Battery-Management IC Sees Inside Cells with 2-mV Accuracy

A lithium-ion (Li-ion) battery pack can consist of hundreds or even thousands of electrochemical cells that are highly sensitive to both manufacturing variations and real-world operating conditions. On top of impurities or inconsistencies in production, cells may be influenced by electrical fluctuations during charging and discharging; heat, cold, and other environmental conditions; and mechanical stress such as vibrations and pressure.

To maximize safety and longevity, electric vehicles (EVs) and other systems rely on a battery-management system (BMS) to monitor conditions down to the cell level, which also ultimately helps with extending runtime.

The BMS keeps tabs on the voltage and current of each cell in real-time to keep them operating within a safe operating area (SOA). By monitoring these parameters, it helps prevent dangerous conditions such as overcharging and overheating, both of which can damage the battery or result in thermal runaway.

In addition, the BMS performs cell balancing to ensure cells charge and discharge uniformly, boosting runtime. Without it, cells tend to charge and discharge unevenly, requiring additional safety margins that can reduce usable capacity.

New BMIC Handles Up to 14 Battery Cells

STMicroelectronics’ latest battery-management IC brings together all of the main functions for cell monitoring. The L9963F can measure the voltages of up to 14 battery cells and the current of the entire set, with fully synchronized voltage and current sampling. While a single device can be deployed in 48- and 96-V battery packs, it’s also possible to stack several together to monitor larger ones, scaling up to as many as 31 modules and 434 series-connected cells for EVs and battery energy storage systems (BESS).
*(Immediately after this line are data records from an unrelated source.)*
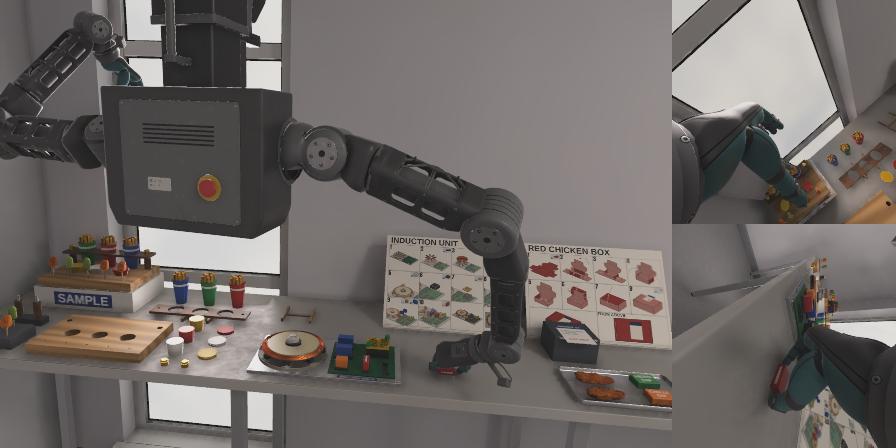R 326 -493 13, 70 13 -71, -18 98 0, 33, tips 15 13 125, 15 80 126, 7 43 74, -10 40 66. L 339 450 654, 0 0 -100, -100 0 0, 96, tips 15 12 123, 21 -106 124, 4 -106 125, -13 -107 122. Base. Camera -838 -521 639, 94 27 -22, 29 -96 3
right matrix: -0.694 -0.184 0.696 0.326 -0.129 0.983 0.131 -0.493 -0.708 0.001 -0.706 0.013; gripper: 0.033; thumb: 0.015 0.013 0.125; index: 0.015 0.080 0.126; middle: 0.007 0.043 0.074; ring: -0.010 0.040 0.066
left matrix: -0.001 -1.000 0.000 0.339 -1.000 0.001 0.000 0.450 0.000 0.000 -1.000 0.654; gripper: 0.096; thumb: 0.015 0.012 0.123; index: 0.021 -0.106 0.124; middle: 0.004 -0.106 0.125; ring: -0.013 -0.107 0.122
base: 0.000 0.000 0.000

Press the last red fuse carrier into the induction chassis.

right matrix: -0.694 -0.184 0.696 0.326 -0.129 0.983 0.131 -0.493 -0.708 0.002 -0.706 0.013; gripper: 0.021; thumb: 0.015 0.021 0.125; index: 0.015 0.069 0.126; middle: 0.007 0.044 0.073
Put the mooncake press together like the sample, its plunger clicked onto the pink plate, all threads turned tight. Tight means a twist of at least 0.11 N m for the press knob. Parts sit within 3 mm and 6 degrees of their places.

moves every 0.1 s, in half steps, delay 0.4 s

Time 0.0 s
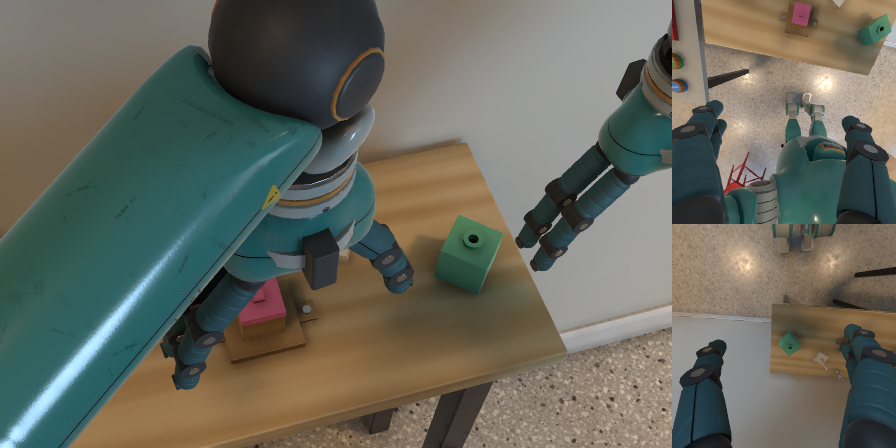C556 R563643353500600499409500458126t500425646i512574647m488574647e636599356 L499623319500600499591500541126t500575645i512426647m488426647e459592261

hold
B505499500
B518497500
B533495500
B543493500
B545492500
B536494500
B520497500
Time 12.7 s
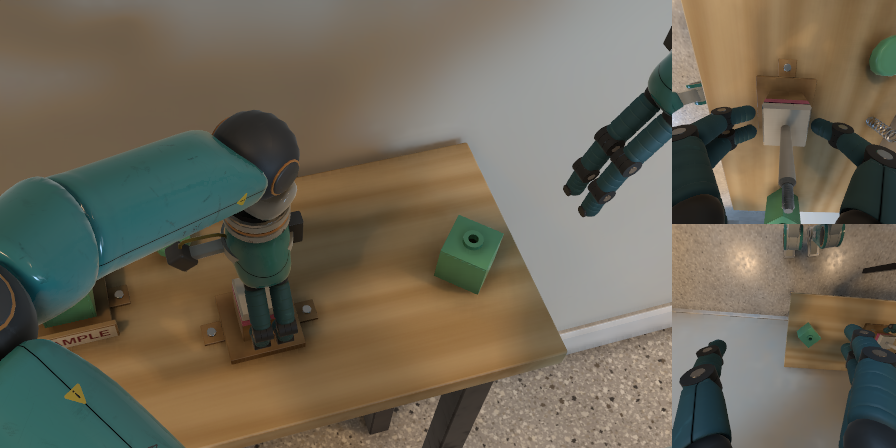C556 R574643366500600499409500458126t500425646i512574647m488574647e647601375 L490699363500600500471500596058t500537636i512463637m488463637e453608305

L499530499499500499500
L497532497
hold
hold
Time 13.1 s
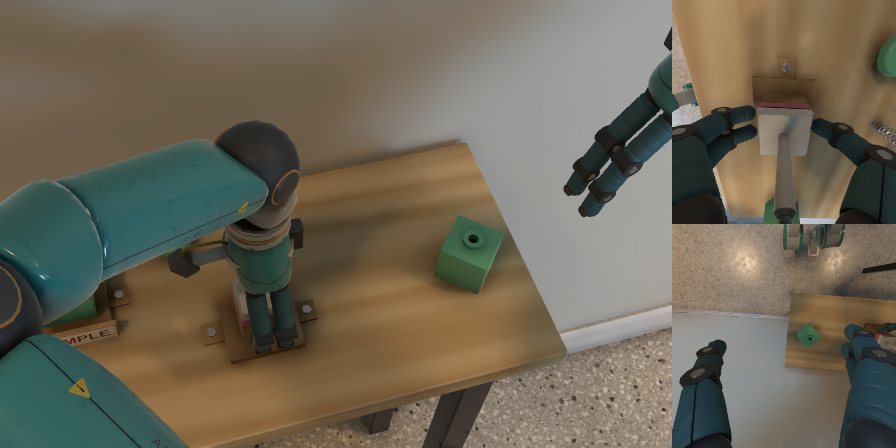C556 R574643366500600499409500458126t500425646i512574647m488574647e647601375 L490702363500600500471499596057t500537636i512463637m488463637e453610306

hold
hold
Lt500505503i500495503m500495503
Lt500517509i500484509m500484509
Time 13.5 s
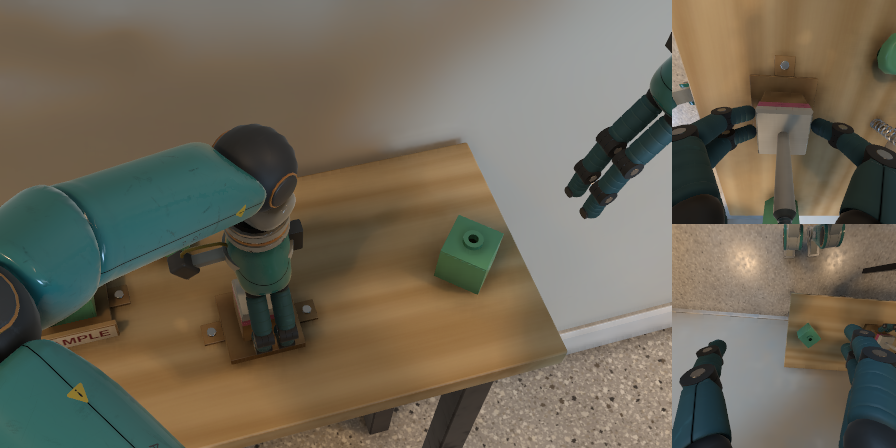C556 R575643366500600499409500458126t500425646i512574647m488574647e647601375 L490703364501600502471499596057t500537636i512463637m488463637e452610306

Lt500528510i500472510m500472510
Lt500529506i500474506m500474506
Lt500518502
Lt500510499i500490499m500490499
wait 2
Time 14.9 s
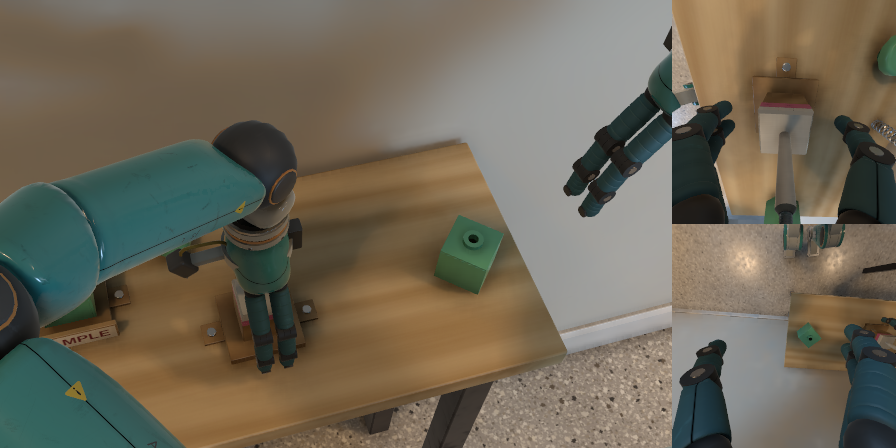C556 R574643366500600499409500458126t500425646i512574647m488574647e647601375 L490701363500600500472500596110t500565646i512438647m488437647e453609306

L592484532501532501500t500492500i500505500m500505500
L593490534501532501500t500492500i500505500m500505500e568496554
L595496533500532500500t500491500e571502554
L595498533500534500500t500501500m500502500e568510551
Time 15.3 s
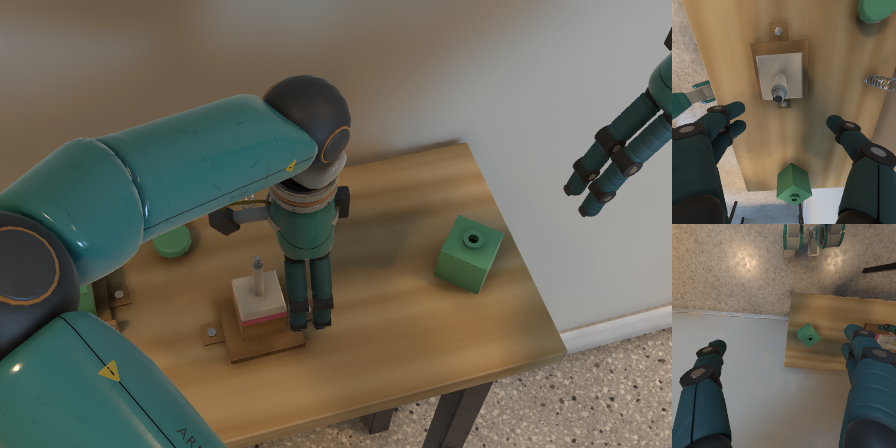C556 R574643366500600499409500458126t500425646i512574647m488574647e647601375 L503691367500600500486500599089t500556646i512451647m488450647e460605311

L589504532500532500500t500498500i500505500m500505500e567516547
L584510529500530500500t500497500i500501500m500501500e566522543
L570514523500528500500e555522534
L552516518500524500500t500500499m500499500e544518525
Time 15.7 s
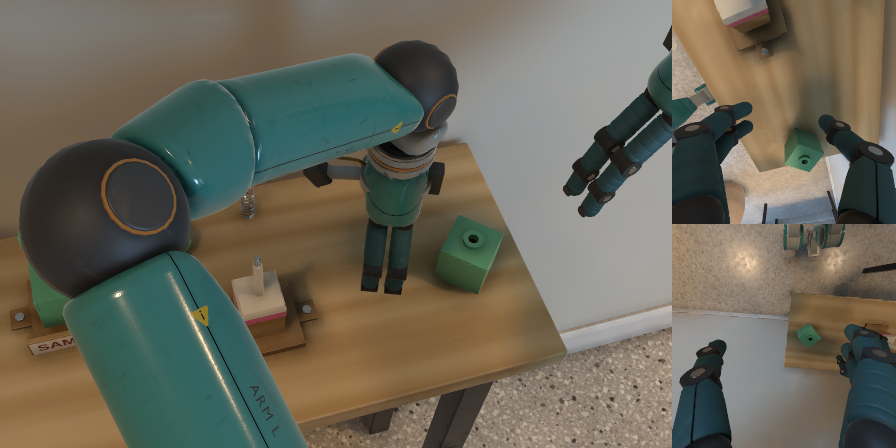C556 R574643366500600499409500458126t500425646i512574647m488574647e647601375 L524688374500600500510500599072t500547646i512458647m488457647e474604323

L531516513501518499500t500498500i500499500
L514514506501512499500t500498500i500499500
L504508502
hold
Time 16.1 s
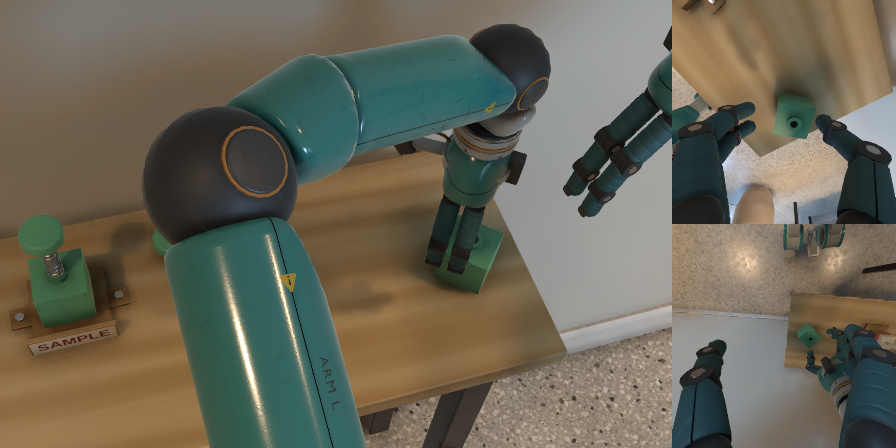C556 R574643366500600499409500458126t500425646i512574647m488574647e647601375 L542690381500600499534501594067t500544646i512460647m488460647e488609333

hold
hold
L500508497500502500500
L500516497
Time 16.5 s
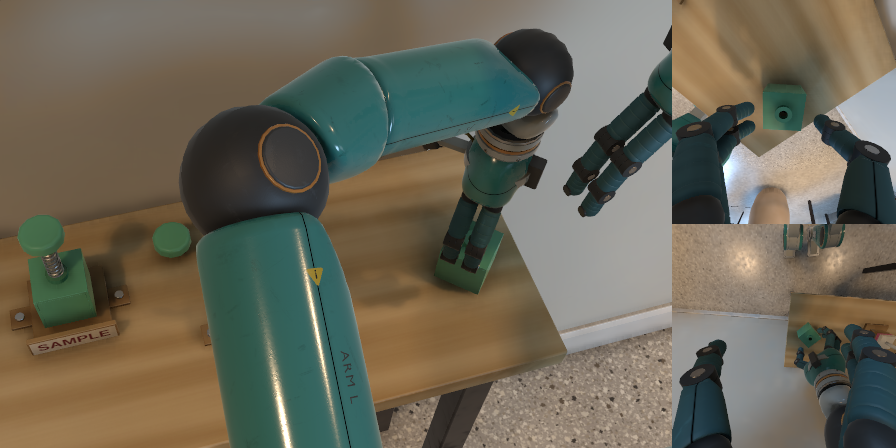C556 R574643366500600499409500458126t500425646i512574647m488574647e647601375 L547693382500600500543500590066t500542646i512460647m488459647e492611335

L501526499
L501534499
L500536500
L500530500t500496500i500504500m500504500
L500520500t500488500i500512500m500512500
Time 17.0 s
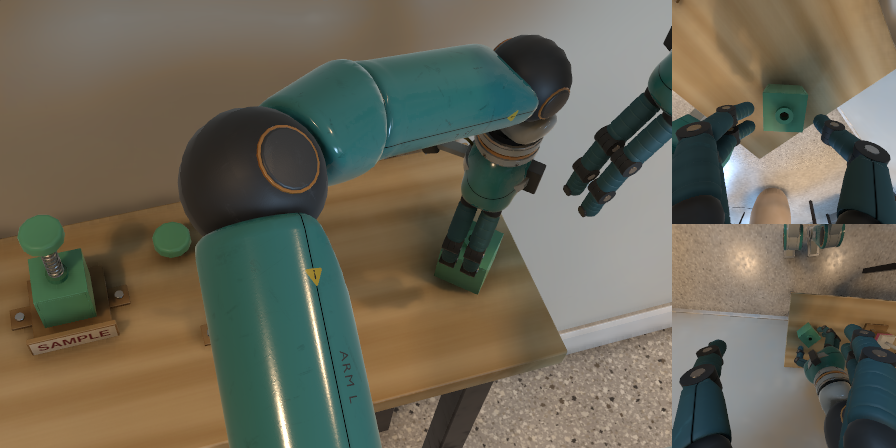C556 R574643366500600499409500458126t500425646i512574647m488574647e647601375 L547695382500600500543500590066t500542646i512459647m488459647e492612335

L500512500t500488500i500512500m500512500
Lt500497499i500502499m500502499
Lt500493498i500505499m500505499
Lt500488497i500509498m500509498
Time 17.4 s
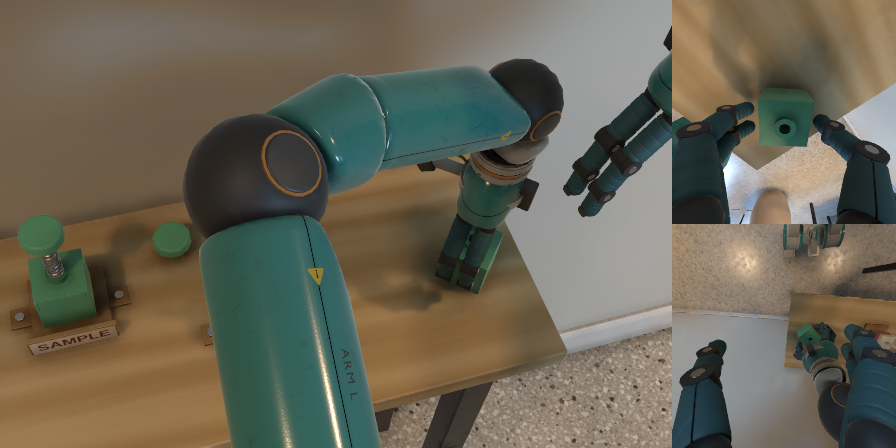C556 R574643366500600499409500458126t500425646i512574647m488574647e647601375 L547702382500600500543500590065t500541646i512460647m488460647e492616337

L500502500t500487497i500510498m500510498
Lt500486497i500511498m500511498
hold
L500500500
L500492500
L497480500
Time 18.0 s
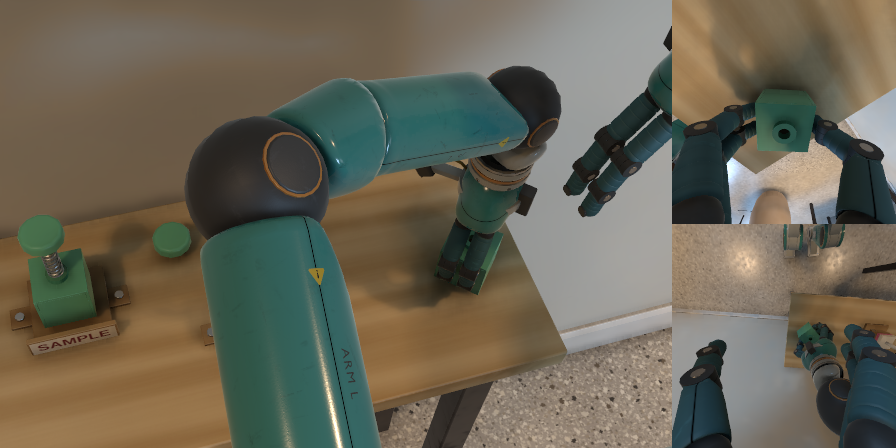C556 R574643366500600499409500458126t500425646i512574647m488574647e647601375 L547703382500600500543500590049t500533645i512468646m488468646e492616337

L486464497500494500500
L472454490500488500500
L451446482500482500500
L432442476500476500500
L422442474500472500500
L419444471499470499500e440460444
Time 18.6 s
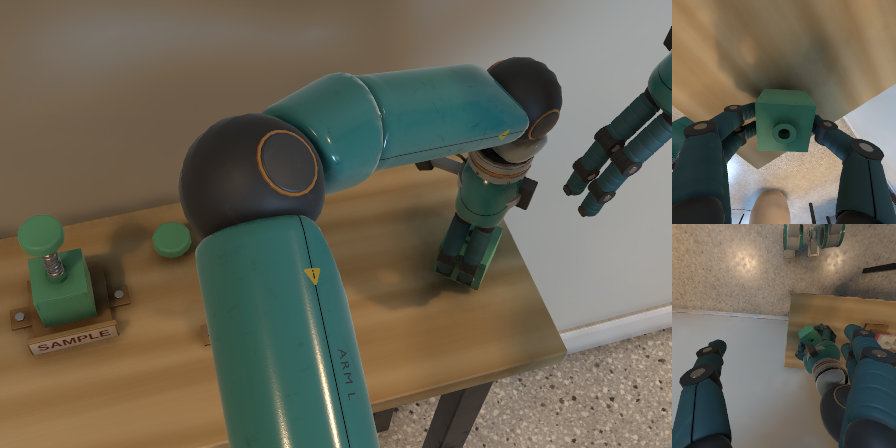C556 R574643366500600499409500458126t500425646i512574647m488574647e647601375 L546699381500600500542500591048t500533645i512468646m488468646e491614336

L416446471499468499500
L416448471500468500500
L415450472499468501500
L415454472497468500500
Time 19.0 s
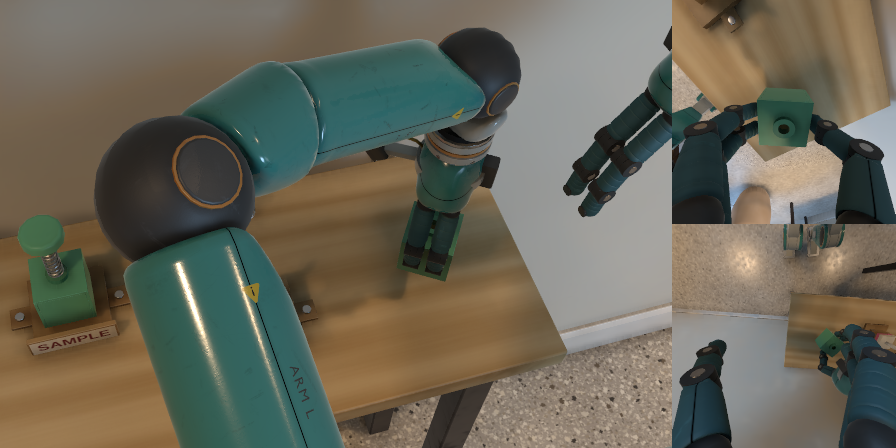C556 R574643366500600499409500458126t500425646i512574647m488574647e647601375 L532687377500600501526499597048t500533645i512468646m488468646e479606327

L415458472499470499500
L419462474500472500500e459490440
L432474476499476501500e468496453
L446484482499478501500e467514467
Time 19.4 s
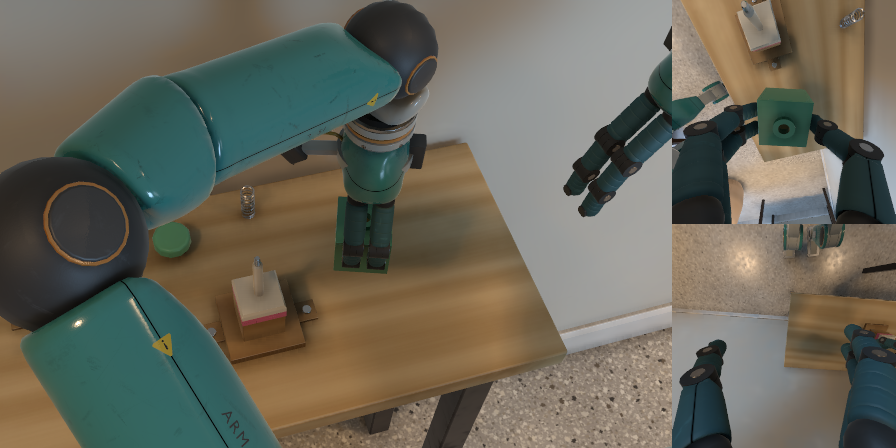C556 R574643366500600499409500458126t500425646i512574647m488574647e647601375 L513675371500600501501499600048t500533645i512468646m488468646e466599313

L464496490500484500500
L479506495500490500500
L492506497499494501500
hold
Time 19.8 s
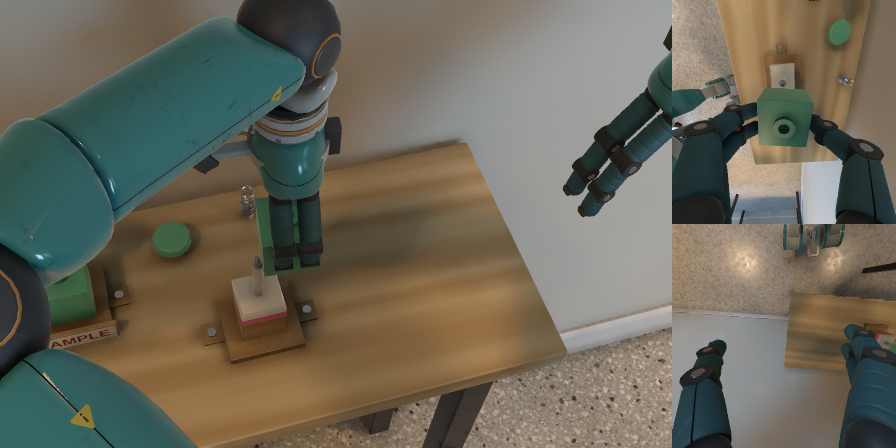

The automotive-grade chip integrates a 16-bit analog-to-digital converter (ADC) to measure cell voltages with a maximum error of ±2 mV and uses coulomb counting to monitor current at the pack level, enabling pack overcurrent detection. This assists with one of the most critical and technically challenging functions in the BMS: estimating both the state of charge (SOC), which is the remaining runtime of the battery, and the state of health (SOH), which measures the battery’s aging and remaining capacity relative to what it was in new condition.

The new device’s fully synchronized current and voltage sampling doesn’t experience any desynchronization delay between samples. The coordinated current and voltage sampling works across larger battery packs, too.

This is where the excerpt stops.